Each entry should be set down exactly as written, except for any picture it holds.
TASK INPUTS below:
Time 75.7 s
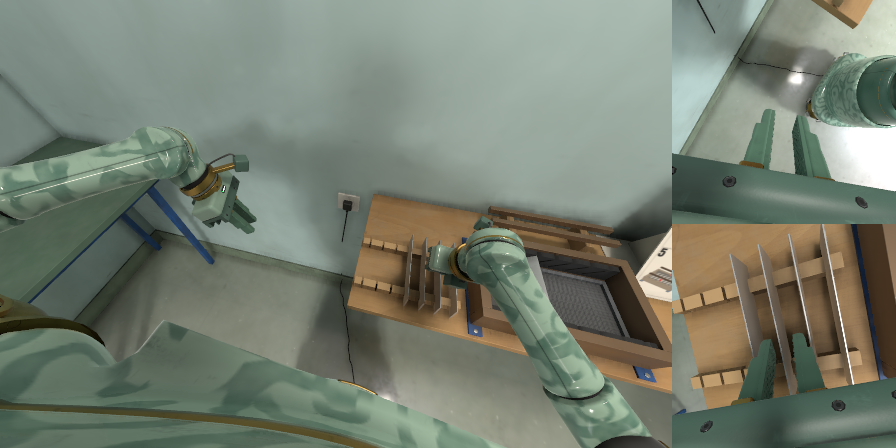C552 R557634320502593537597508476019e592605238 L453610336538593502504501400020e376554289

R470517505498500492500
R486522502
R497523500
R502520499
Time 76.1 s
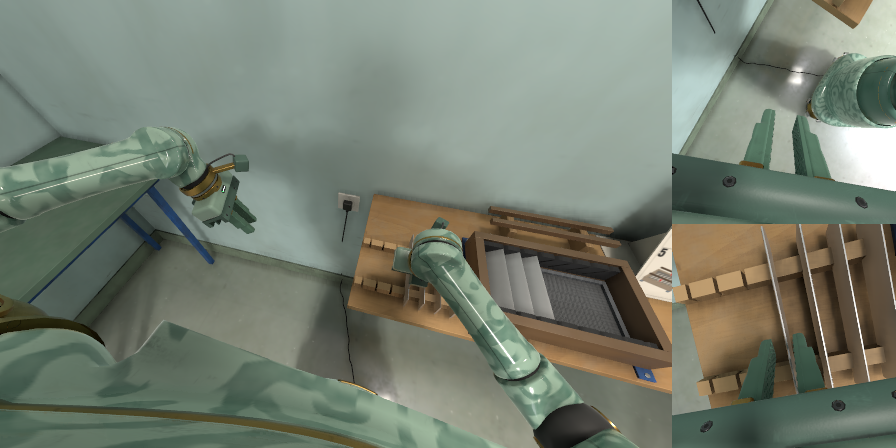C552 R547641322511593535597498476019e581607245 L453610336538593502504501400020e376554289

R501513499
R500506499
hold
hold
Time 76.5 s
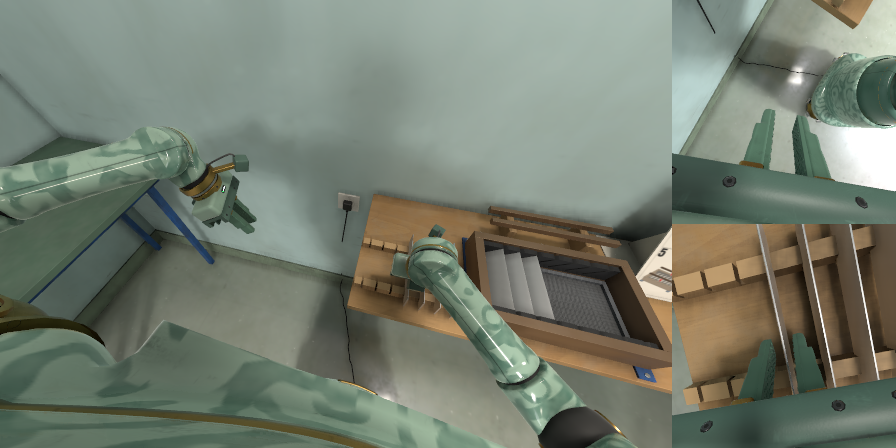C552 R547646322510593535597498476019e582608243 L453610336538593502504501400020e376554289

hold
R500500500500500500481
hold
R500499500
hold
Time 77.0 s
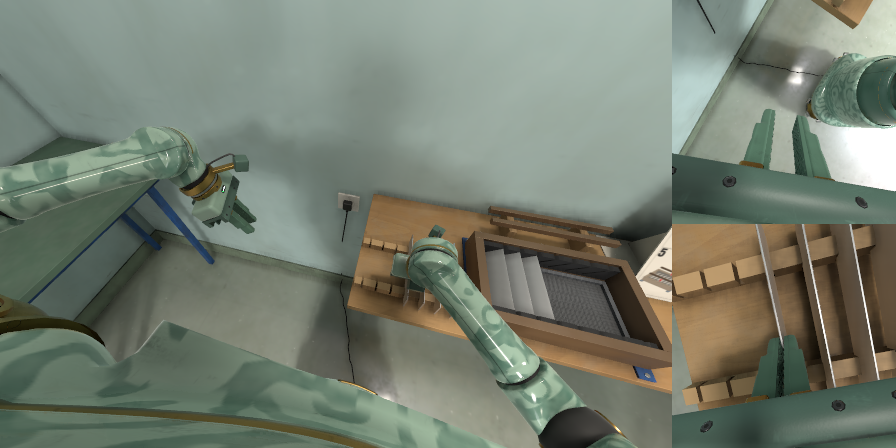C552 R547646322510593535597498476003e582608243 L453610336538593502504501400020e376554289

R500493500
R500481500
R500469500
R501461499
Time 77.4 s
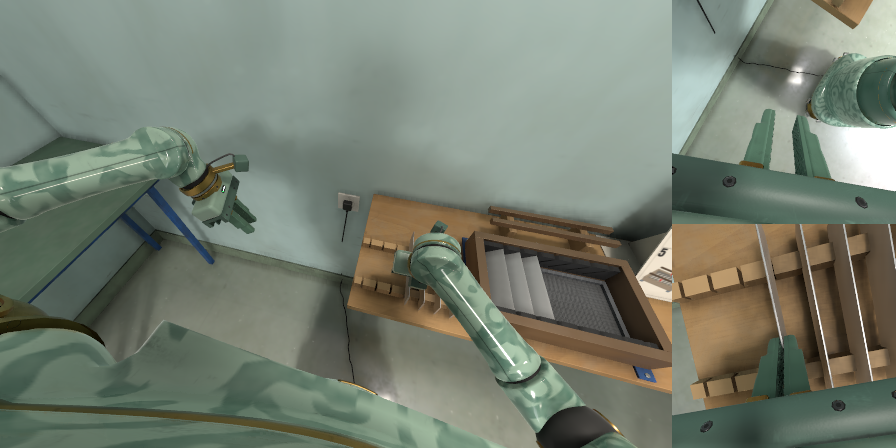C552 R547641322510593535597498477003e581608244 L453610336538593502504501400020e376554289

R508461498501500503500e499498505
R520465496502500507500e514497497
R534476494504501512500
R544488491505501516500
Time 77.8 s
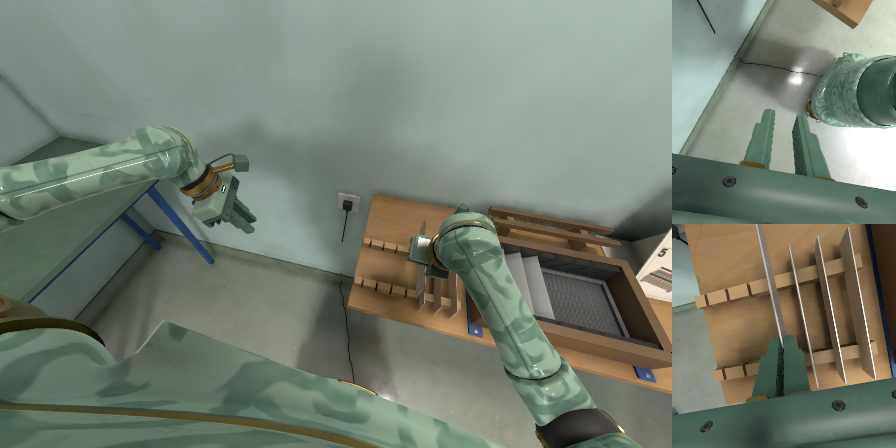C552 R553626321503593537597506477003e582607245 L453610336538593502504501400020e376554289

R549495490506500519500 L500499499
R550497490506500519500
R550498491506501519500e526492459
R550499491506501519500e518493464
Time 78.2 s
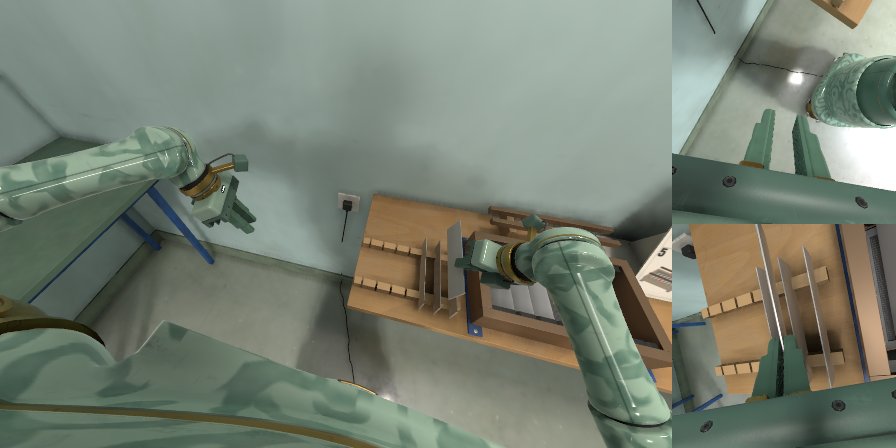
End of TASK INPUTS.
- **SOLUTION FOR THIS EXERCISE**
Time 75.7 s
C552 R557634320502593537597508476019e592605238 L453610336538593502504501400020e376554289

R470517505498500492500
R486522502
R497523500
R502520499
Time 76.1 s
C552 R547641322511593535597498476019e581607245 L453610336538593502504501400020e376554289

R501513499
R500506499
hold
hold
Time 76.5 s
C552 R547646322510593535597498476019e582608243 L453610336538593502504501400020e376554289

hold
R500500500500500500481
hold
R500499500
hold
Time 77.0 s
C552 R547646322510593535597498476003e582608243 L453610336538593502504501400020e376554289

R500493500
R500481500
R500469500
R501461499
Time 77.4 s
C552 R547641322510593535597498477003e581608244 L453610336538593502504501400020e376554289

R508461498501500503500e499498505
R520465496502500507500e514497497
R534476494504501512500
R544488491505501516500
Time 77.8 s
C552 R553626321503593537597506477003e582607245 L453610336538593502504501400020e376554289

R549495490506500519500 L500499499
R550497490506500519500
R550498491506501519500e526492459
R550499491506501519500e518493464
Time 78.2 s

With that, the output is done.